During a sabbatical, one has time, so I started to think about this goal once again. My prayer has been for a productive sabbatical, however that might happen, and some would say that my prayer was answered. One casual inquiry of a friend produced the news that Presbyterian Hospital was holding just such a course in May for its employees, and there were enough openings that they'd consider having a non-employee join the group.

Some would call this syncronicity; I think of it as going with the flow; Taoist style. I have a friend who would, I think, call it a coincidence. "Coincidences happen," he says, with a twinkle in his eye, "But I find that when I pray, they happen more often." I don't have any way to process that thought; a God who makes it easy for me to take a little course but leaves the rest of the world in such a mess just doesn't compute. Still I have to agree; that's been my experience, too. It has also been my experience that following up on these striking coincidences/answers to prayer is a good thing.

So I sent in my fee; such a modest $30 that I will be forever beholden to use the certification I get for the good of my fellow human beings. I did it quickly so I wouldn't chicken out. And now two days in May are booked for this Sabbatical. Hopefully there will be no national disasters on which to practice what I learn.

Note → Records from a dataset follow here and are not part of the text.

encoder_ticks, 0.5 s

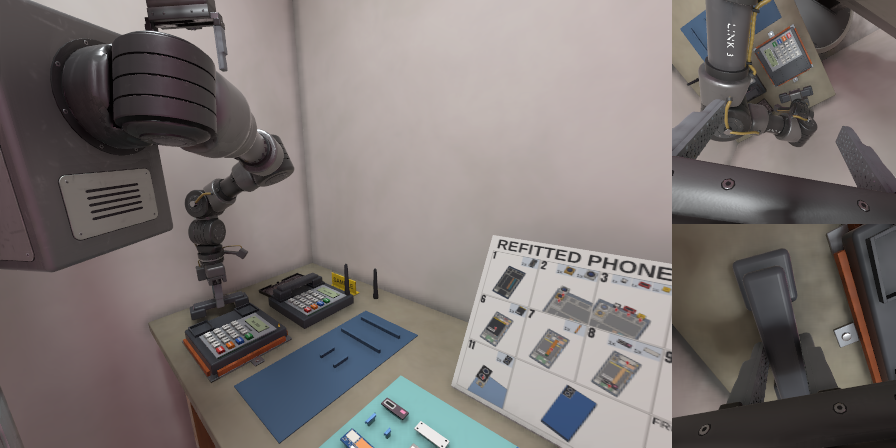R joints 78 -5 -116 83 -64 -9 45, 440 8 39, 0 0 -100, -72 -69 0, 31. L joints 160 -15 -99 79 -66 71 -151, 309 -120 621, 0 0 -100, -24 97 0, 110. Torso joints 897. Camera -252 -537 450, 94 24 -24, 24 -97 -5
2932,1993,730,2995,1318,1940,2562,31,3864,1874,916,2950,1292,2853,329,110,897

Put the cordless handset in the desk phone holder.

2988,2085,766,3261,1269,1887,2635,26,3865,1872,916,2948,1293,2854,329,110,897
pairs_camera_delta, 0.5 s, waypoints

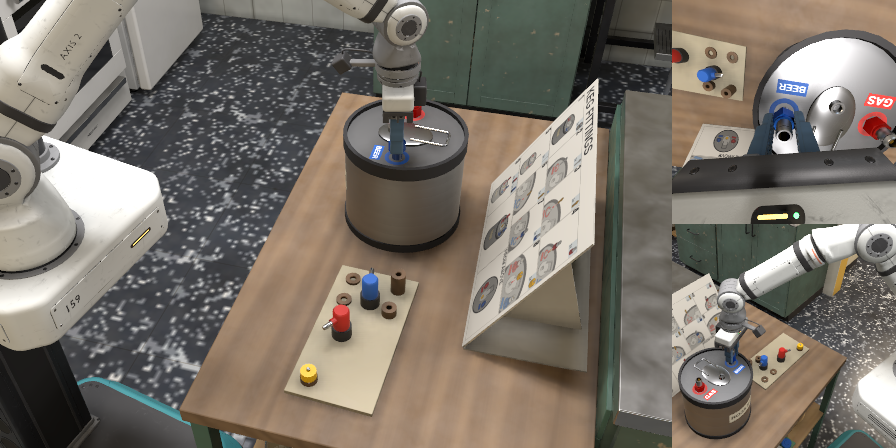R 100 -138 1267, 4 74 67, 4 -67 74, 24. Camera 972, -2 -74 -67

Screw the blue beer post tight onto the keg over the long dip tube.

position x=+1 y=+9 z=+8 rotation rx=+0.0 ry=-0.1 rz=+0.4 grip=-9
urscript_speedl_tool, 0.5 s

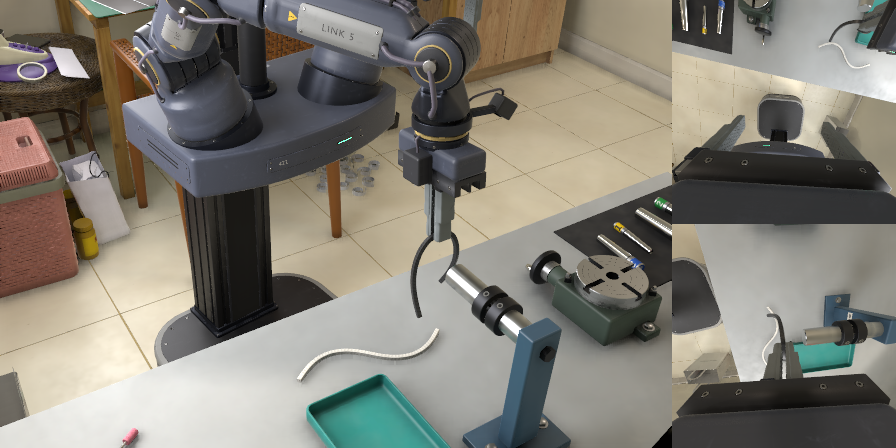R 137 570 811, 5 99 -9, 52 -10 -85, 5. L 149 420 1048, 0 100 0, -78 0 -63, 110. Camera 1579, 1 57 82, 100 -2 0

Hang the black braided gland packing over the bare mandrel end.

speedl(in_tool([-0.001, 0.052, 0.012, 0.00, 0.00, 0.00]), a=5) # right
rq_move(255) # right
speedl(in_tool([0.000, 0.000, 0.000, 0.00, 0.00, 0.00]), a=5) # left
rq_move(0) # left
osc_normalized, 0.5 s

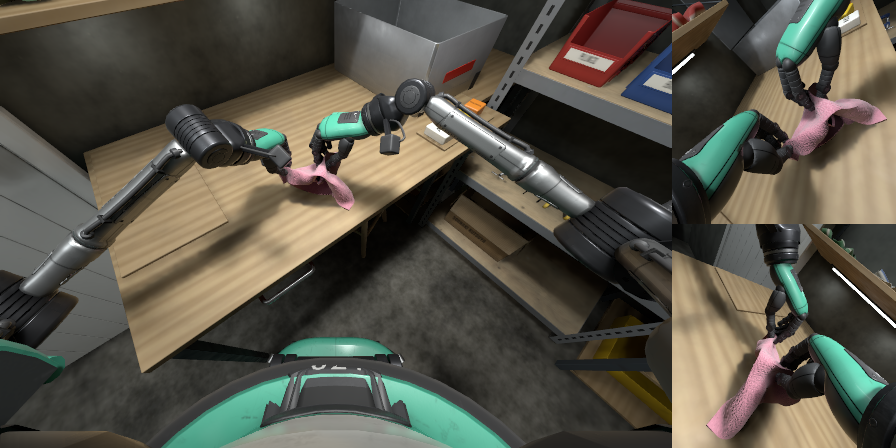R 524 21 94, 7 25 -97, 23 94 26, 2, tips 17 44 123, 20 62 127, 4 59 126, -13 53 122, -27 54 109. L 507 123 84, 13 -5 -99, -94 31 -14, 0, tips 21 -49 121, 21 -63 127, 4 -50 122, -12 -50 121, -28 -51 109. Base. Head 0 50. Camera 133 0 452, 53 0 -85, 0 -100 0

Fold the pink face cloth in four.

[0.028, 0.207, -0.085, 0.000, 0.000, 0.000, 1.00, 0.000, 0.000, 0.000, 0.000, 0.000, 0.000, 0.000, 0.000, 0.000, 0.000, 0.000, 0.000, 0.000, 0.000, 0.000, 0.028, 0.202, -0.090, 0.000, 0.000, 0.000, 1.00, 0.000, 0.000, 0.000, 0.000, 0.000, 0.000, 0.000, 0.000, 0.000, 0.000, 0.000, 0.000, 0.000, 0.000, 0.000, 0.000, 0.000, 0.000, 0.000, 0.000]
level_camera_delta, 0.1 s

What I've Learned about Blogs

I have spent most of the afternoon surfing through the world of Blogging.

Blogs are basically personal websites which are set up to be interactive. They generally consist of posts and comments, with some personal information about the blogger, favorite links, and so on. But the heart of it all is the posts and the comments.

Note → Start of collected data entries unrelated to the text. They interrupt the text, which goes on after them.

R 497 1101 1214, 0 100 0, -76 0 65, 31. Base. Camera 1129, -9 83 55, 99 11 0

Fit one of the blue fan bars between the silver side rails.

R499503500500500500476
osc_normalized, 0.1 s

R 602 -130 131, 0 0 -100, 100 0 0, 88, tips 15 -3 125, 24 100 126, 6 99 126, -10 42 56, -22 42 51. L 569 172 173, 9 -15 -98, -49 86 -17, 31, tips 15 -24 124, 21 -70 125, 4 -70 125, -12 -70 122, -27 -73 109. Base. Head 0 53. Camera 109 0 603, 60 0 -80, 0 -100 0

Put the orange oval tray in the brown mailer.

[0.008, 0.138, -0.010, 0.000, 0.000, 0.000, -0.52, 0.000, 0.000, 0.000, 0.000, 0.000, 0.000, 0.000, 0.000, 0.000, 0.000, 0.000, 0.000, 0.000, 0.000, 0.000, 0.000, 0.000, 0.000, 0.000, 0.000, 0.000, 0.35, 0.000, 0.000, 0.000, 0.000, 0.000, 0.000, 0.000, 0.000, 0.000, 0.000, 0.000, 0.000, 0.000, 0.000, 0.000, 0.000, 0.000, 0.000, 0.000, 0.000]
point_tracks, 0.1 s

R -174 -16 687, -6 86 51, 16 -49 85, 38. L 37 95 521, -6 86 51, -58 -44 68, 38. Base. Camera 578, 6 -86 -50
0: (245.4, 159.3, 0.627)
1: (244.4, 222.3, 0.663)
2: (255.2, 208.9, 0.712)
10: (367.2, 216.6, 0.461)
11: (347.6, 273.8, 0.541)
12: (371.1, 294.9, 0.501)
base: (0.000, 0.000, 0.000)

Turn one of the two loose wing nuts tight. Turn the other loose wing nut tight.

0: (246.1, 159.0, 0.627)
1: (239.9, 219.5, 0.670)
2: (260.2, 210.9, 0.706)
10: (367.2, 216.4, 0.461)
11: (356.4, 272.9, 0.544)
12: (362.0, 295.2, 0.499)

They are hosted by the internet biggies...Blogspot, for instance, which hosts this one is good old google. I think that we can trust them to keep our email addresses secret; they ask for it when you comment to keep the spam down.

So what I now need to make my sabbatical life complete is some comments! You comment by clicking on the little picture of a pencil, registering with Google, and commenting away. If you do that, you'll feel as hip as I do right now!

Christine


Wednesday, March 01, 2006

Multi Site Churches

A couple of members of the iministry team are going to go to a media conference next month, and in the brochure was a workshop for "multi-site churches". I googled that today and got a plethora of sites; turns out that what I thought was my little idea for spreading UU'ism in New Mexico is the darling of Evangelical Mega churches. I suppose that that validates the idea, but I do so like being an original thinker!

There's lots of help available, although no on so far seems to be imagining multi site, lay lead groups. So perhaps there will be something for us to invent after all.

As an interesting sideline, this blogger had such utterly sensible comments about our local church fiasco, Calvery Chapel, that I signed up on his web site. That led to the question of RSS feeds...the newest in thing for getting updates from websites without having to browse your favorites. I'm trying that on my blog...if you click on "get a feed" in the link bar, you could get this blog automatically updated. (if I did everything right, that is...)

What a profound change all this is from the old "look it up in the encyclopedia" days!